The fastest car in that second practice session? A.J. Allmendinger’s seventh lap, at 178.679 mph (4.9 mph faster).
What a drastic difference. If it’s hard visualizing 5 mph, think about it like this: When you’re watching a race and the leader is struggling — maybe it’s ill handling, maybe it’s old tires, maybe it’s an engine gasping to hold on — and you’ll hear the announcers make reference to the second-place car being a full mile per hour faster.
In no time at all, there’s a new leader. It may only take a handful of laps, even at the short tracks.
If that doesn’t work, try this: Reed Sorenson ran the closest time to Burton’s record, and Sorenson was 32nd fastest. (That alone should tell you something.) Sorenson’s lap time was 28.298 seconds; Allmendinger’s was 27.522, a difference of just over three-quarters of a second.

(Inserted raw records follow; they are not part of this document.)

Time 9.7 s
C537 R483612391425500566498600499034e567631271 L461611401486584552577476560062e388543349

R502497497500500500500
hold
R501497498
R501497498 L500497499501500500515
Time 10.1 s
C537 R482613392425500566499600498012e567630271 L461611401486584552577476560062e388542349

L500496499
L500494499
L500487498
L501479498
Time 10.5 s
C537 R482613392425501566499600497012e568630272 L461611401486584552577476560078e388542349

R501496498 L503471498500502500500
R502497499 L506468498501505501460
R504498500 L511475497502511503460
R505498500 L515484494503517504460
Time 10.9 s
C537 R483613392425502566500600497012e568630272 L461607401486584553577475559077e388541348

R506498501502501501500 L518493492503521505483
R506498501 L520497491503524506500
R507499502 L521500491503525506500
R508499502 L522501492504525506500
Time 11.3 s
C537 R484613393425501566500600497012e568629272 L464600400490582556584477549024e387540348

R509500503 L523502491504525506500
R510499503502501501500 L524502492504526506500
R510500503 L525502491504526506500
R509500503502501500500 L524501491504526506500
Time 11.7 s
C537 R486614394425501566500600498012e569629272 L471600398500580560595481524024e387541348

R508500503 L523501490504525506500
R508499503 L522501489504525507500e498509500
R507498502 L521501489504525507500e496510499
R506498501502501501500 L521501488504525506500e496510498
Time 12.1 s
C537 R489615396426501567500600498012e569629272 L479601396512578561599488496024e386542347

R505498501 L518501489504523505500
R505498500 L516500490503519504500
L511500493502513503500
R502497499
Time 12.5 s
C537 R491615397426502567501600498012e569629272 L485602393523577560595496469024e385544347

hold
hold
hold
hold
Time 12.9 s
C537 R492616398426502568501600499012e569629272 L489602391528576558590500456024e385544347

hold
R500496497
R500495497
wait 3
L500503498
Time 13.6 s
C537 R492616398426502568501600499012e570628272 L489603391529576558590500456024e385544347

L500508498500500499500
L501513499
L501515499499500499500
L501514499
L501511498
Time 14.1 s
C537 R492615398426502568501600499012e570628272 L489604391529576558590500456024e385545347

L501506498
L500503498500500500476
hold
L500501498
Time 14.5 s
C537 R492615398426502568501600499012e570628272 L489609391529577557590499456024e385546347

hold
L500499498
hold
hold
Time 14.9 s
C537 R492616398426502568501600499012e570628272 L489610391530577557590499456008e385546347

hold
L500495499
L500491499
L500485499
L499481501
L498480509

So let’s say for a second that Allmendinger runs a race at that speed, running only against Sorenson and his speed. In about 36.5 laps — just under 50 miles — Allmendinger would pass Sorenson and put him a lap down.
Granted, racing doesn’t happen in such a vacuum with such a distinct lack of variables. But think about it like this: Only at the shortest tracks, Martinsville and Bristol, do drivers remain on track and go a lap down within the first 100 laps.
Things like that simply don’t happen at tracks a mile and bigger.
Such a drastic increase in speed has the chance to make a treacherous racetrack even more so. On Friday, Kasey Kahne said he expects to see 43 different Darlington stripes.
“I think every car on the track is going to hit [the wall]; it’s just how hard everyone is going to hit it,” Kahne said. “It’s a pretty tough track. It’s fast. It’s really going to be tough to pass. I think the key is mainly how hard you’re going to hit it, that’s a big thing.”
Kahne went on to say that he expects a lot of single-file racing since passing will be such a challenge.
That seems to be a word of caution, but hopefully we won’t be in for 367 laps of follow the leader. But that remains to be seen.
Maybe Monday will bring a positive post; maybe it won’t.
At this point, it’s rather difficult to tell.